Looking forward to the saga, as it continues into the days of growing a family. You certainly have your work cut out for you, Sister T, and I doubt that your mijas are gonna let you off the hook.

Sepiru Chris said...

Dear Teresa,

This will all be printed out into an book when you have it all down, right?

This belongs on the shelf, not just on the web.

The funny thing is, I know how it ends up, at least too now, and at least, the gist of it, yet I was very worried for you with the meddlesome and officious counter-lady (and I remember them, well).


Tschuess,
Chris

Teresa said...

Well, yes, the lack of hanky-panky created quite a stir in the extended family when I was obviously not pregnant within seconds of the wedding night.

Maybe New Orleans just needs a good old Mardi Gras buzz of beer and king cake to grease the wheels of bureaucracy. Taiwanese bureaucrats routinely do several bottle lunches. I think it keeps them happy.

Teresa said...

Hi Chris,

Thanks for your kind words.

Do you know a good, cheap publisher?? Right now I am writing for the fun of it. But it would be nice to have it in book form, too. Then I could give the kids autographed copies.

I'm glad that one of us knows how it ends because I am getting to the hard part where I go so deep into native thinking that it comes out only in Chinese. I had a meeting with my thesis advisor, and we were talking about women in traditional Chinese culture. I had a lot I wanted to say, but nothing would come out.
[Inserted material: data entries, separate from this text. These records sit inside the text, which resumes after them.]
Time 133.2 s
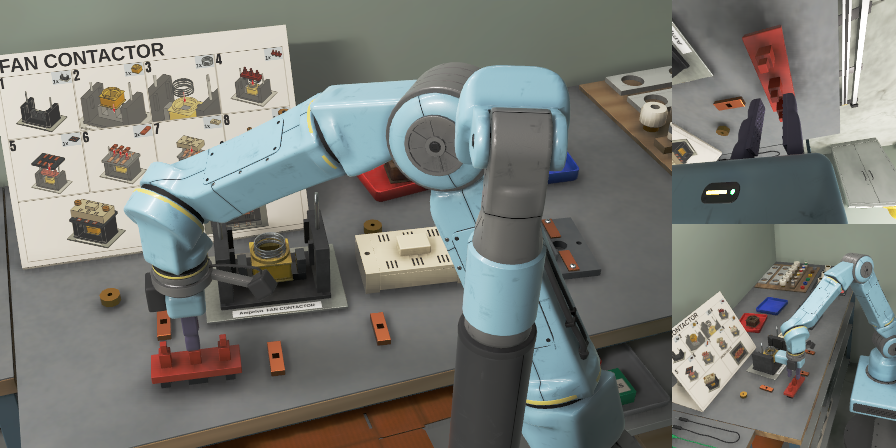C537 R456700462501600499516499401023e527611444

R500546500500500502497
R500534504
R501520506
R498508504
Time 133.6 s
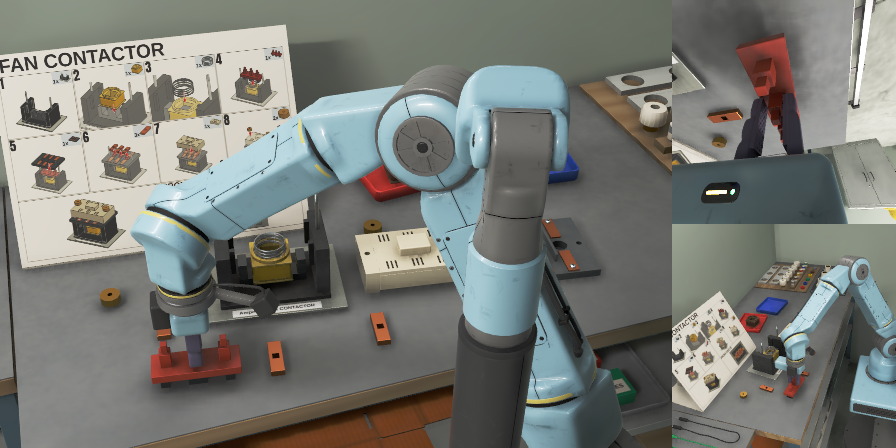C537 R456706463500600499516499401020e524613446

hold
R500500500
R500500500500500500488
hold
She just laughed and told me to stop thinking in Chinese and still nothing would come out... I may need the Heroine's translation services.

Cloudia said...

Fresh soy milk for breakfast!
What a geat discription of your honeymoon and burocraatic hurdles!
My husban looked over and was fascinated by your family photo.
He sends regards, and told me this Guan Yin and Hotai we've had for years come from his trip to Taipei in the 60s!
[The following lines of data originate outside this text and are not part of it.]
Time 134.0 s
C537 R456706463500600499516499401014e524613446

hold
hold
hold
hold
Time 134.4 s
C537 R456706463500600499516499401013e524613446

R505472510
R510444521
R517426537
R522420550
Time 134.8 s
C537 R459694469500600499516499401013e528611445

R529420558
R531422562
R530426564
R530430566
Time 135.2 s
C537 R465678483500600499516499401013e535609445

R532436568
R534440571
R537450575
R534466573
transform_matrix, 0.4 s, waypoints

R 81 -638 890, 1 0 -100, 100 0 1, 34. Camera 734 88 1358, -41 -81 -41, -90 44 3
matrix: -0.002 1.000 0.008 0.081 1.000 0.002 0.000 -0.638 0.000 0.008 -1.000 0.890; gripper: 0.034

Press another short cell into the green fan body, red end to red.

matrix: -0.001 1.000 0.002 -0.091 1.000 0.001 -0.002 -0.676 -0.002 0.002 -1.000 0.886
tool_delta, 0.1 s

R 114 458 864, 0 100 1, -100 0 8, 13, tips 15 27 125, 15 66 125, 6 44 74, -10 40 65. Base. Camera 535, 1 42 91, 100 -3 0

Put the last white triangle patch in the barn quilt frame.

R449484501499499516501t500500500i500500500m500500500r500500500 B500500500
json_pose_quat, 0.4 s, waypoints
Aloha my seperated at birth sister!

Comfort Spiral

Cloudia said...

Chris is right! Yours is story that demands ro be recorded and shared!

Unknown said...

Dear Cloudia,

My greetings to your husband. He was in Taipei before it turned into a modern metropolis. I bet he had fun.

Thanks for your encouragement about doing this as a book. It is a possibility. I think it would be fun. My grandmother always thought I should write my memoirs one day. That was one of the impetuses (impeti) for doing the blog. I figured 20 years was a large enough accumulation of memories to give me something worthwhile to say. I also think the passage of time has given me deeper insights into the processes I went through. I can see the humor in things now, but at the time, I was frequently very red and very frustrated.

Aloha to you, too. Hawaii will feature in an upcoming post...

Teresa said...

To Murat, Chris, and Cloudia,

I also have to say that I am so glad I did this project first in the blogosphere. Without the blog I would never have gotten to make friends like you. It is truly a wondrous process, casting bits of my story upon the waters, and having them return with like-minded fellow-travelers on the journey of life.